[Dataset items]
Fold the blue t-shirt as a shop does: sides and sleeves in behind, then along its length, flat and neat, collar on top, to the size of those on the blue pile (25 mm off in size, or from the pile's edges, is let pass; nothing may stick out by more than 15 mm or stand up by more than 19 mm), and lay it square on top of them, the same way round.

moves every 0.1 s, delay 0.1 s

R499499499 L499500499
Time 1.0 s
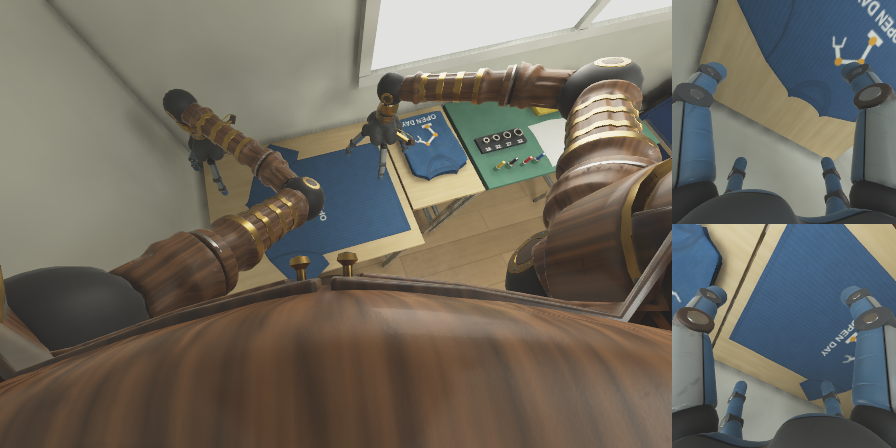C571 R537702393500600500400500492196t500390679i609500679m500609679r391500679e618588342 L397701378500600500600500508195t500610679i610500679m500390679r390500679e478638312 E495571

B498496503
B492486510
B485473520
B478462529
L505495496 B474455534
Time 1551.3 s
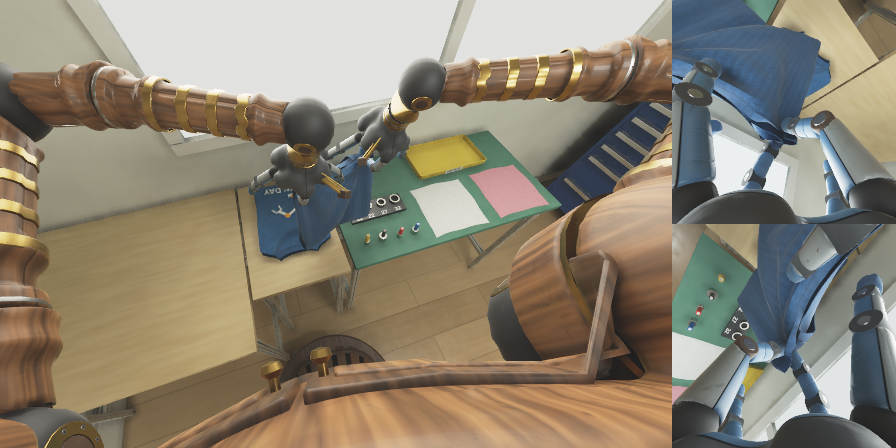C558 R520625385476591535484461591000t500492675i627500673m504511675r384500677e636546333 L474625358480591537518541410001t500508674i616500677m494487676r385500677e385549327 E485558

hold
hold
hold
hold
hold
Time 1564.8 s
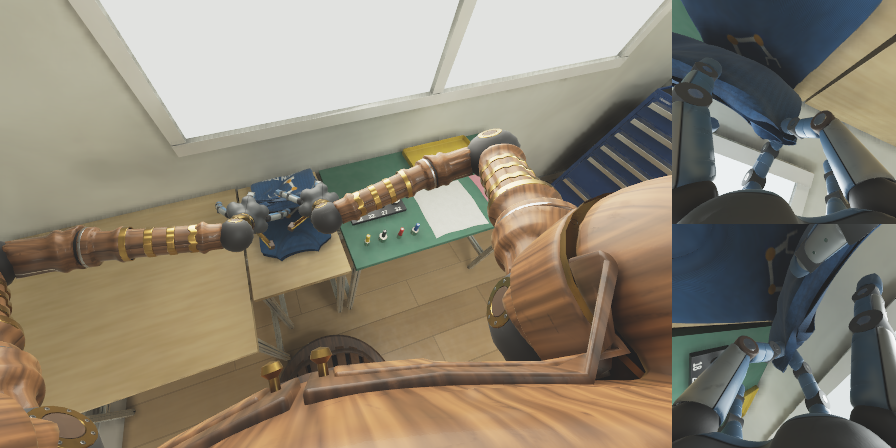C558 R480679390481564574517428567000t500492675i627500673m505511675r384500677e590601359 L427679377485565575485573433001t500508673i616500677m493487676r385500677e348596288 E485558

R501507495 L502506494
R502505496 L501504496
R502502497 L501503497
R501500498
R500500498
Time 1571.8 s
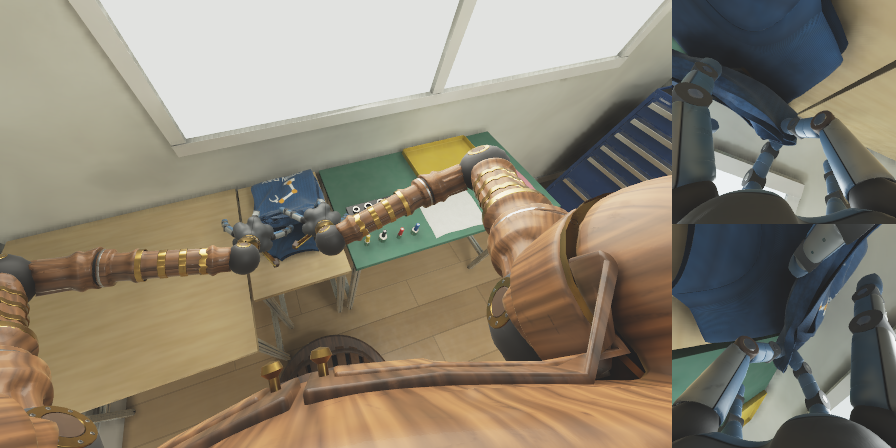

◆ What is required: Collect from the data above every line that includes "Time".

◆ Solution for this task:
Time 1.0 s
Time 1551.3 s
Time 1564.8 s
Time 1571.8 s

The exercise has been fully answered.